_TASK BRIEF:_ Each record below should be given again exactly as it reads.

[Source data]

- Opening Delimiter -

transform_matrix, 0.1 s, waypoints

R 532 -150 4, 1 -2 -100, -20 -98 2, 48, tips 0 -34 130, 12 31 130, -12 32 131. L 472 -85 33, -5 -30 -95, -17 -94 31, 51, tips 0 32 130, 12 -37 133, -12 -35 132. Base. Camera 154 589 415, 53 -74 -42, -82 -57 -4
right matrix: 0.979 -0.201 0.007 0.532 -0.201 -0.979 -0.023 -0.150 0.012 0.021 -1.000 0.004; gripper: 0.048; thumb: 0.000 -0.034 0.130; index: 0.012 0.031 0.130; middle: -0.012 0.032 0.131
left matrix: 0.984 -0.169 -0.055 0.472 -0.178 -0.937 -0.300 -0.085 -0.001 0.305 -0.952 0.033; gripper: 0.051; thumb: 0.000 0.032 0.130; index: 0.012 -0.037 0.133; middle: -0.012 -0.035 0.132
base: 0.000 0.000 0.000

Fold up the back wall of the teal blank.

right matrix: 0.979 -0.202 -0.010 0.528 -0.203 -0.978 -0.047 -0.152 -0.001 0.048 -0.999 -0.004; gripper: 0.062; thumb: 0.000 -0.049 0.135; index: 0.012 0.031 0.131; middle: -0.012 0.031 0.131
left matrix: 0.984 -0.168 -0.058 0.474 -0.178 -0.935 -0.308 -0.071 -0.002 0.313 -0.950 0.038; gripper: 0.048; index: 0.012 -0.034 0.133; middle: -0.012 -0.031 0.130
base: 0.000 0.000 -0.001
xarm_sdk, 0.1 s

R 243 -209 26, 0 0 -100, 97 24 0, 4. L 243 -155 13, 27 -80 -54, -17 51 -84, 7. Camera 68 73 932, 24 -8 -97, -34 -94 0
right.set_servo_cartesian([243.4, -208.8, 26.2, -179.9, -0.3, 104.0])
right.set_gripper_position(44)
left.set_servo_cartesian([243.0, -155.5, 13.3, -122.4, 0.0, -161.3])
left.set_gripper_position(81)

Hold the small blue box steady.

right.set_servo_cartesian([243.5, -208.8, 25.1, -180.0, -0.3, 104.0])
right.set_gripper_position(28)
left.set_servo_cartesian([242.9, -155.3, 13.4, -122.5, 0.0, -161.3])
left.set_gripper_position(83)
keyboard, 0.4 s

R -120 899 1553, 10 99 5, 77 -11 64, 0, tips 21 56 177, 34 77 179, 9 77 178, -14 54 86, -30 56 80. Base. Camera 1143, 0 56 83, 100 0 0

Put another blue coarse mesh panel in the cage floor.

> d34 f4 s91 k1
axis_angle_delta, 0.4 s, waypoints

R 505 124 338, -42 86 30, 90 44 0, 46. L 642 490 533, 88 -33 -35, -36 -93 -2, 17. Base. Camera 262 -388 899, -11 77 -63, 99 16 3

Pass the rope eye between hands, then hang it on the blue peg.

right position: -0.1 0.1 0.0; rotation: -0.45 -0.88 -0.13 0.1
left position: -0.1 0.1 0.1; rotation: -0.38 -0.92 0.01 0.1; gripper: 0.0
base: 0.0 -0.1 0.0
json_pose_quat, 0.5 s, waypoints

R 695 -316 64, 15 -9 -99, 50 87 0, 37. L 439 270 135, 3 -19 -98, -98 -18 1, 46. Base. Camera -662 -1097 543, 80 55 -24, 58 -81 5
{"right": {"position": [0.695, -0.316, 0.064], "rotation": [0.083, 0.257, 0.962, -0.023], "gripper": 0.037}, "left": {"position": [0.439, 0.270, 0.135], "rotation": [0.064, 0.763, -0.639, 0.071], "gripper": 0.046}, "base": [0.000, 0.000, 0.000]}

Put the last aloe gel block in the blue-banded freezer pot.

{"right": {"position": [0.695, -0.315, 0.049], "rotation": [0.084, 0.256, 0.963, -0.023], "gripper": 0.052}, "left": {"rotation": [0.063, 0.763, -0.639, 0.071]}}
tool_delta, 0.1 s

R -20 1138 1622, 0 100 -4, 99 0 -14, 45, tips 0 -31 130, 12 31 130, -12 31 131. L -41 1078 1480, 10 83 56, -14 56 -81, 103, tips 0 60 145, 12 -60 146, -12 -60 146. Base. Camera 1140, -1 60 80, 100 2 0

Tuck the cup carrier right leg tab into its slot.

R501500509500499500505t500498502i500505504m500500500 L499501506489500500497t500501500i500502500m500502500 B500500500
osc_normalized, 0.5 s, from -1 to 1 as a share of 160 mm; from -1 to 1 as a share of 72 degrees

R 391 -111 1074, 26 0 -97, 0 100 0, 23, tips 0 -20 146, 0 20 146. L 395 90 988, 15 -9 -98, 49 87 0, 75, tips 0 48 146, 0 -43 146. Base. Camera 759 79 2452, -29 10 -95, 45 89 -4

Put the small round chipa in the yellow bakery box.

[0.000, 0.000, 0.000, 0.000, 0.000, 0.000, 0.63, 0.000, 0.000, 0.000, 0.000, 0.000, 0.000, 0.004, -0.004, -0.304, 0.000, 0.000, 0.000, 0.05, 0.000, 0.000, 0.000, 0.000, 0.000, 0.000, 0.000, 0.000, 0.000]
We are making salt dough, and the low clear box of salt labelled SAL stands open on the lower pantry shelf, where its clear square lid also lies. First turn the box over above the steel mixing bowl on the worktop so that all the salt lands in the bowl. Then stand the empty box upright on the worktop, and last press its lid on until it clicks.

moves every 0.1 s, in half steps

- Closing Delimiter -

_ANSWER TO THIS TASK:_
transform_matrix, 0.1 s, waypoints

R 532 -150 4, 1 -2 -100, -20 -98 2, 48, tips 0 -34 130, 12 31 130, -12 32 131. L 472 -85 33, -5 -30 -95, -17 -94 31, 51, tips 0 32 130, 12 -37 133, -12 -35 132. Base. Camera 154 589 415, 53 -74 -42, -82 -57 -4
right matrix: 0.979 -0.201 0.007 0.532 -0.201 -0.979 -0.023 -0.150 0.012 0.021 -1.000 0.004; gripper: 0.048; thumb: 0.000 -0.034 0.130; index: 0.012 0.031 0.130; middle: -0.012 0.032 0.131
left matrix: 0.984 -0.169 -0.055 0.472 -0.178 -0.937 -0.300 -0.085 -0.001 0.305 -0.952 0.033; gripper: 0.051; thumb: 0.000 0.032 0.130; index: 0.012 -0.037 0.133; middle: -0.012 -0.035 0.132
base: 0.000 0.000 0.000

Fold up the back wall of the teal blank.

right matrix: 0.979 -0.202 -0.010 0.528 -0.203 -0.978 -0.047 -0.152 -0.001 0.048 -0.999 -0.004; gripper: 0.062; thumb: 0.000 -0.049 0.135; index: 0.012 0.031 0.131; middle: -0.012 0.031 0.131
left matrix: 0.984 -0.168 -0.058 0.474 -0.178 -0.935 -0.308 -0.071 -0.002 0.313 -0.950 0.038; gripper: 0.048; index: 0.012 -0.034 0.133; middle: -0.012 -0.031 0.130
base: 0.000 0.000 -0.001
xarm_sdk, 0.1 s

R 243 -209 26, 0 0 -100, 97 24 0, 4. L 243 -155 13, 27 -80 -54, -17 51 -84, 7. Camera 68 73 932, 24 -8 -97, -34 -94 0
right.set_servo_cartesian([243.4, -208.8, 26.2, -179.9, -0.3, 104.0])
right.set_gripper_position(44)
left.set_servo_cartesian([243.0, -155.5, 13.3, -122.4, 0.0, -161.3])
left.set_gripper_position(81)

Hold the small blue box steady.

right.set_servo_cartesian([243.5, -208.8, 25.1, -180.0, -0.3, 104.0])
right.set_gripper_position(28)
left.set_servo_cartesian([242.9, -155.3, 13.4, -122.5, 0.0, -161.3])
left.set_gripper_position(83)
keyboard, 0.4 s

R -120 899 1553, 10 99 5, 77 -11 64, 0, tips 21 56 177, 34 77 179, 9 77 178, -14 54 86, -30 56 80. Base. Camera 1143, 0 56 83, 100 0 0

Put another blue coarse mesh panel in the cage floor.

> d34 f4 s91 k1
axis_angle_delta, 0.4 s, waypoints

R 505 124 338, -42 86 30, 90 44 0, 46. L 642 490 533, 88 -33 -35, -36 -93 -2, 17. Base. Camera 262 -388 899, -11 77 -63, 99 16 3

Pass the rope eye between hands, then hang it on the blue peg.

right position: -0.1 0.1 0.0; rotation: -0.45 -0.88 -0.13 0.1
left position: -0.1 0.1 0.1; rotation: -0.38 -0.92 0.01 0.1; gripper: 0.0
base: 0.0 -0.1 0.0
json_pose_quat, 0.5 s, waypoints

R 695 -316 64, 15 -9 -99, 50 87 0, 37. L 439 270 135, 3 -19 -98, -98 -18 1, 46. Base. Camera -662 -1097 543, 80 55 -24, 58 -81 5
{"right": {"position": [0.695, -0.316, 0.064], "rotation": [0.083, 0.257, 0.962, -0.023], "gripper": 0.037}, "left": {"position": [0.439, 0.270, 0.135], "rotation": [0.064, 0.763, -0.639, 0.071], "gripper": 0.046}, "base": [0.000, 0.000, 0.000]}

Put the last aloe gel block in the blue-banded freezer pot.

{"right": {"position": [0.695, -0.315, 0.049], "rotation": [0.084, 0.256, 0.963, -0.023], "gripper": 0.052}, "left": {"rotation": [0.063, 0.763, -0.639, 0.071]}}
tool_delta, 0.1 s

R -20 1138 1622, 0 100 -4, 99 0 -14, 45, tips 0 -31 130, 12 31 130, -12 31 131. L -41 1078 1480, 10 83 56, -14 56 -81, 103, tips 0 60 145, 12 -60 146, -12 -60 146. Base. Camera 1140, -1 60 80, 100 2 0

Tuck the cup carrier right leg tab into its slot.

R501500509500499500505t500498502i500505504m500500500 L499501506489500500497t500501500i500502500m500502500 B500500500
osc_normalized, 0.5 s, from -1 to 1 as a share of 160 mm; from -1 to 1 as a share of 72 degrees

R 391 -111 1074, 26 0 -97, 0 100 0, 23, tips 0 -20 146, 0 20 146. L 395 90 988, 15 -9 -98, 49 87 0, 75, tips 0 48 146, 0 -43 146. Base. Camera 759 79 2452, -29 10 -95, 45 89 -4

Put the small round chipa in the yellow bakery box.

[0.000, 0.000, 0.000, 0.000, 0.000, 0.000, 0.63, 0.000, 0.000, 0.000, 0.000, 0.000, 0.000, 0.004, -0.004, -0.304, 0.000, 0.000, 0.000, 0.05, 0.000, 0.000, 0.000, 0.000, 0.000, 0.000, 0.000, 0.000, 0.000]
We are making salt dough, and the low clear box of salt labelled SAL stands open on the lower pantry shelf, where its clear square lid also lies. First turn the box over above the steel mixing bowl on the worktop so that all the salt lands in the bowl. Then stand the empty box upright on the worktop, and last press its lid on until it clicks.

moves every 0.1 s, in half steps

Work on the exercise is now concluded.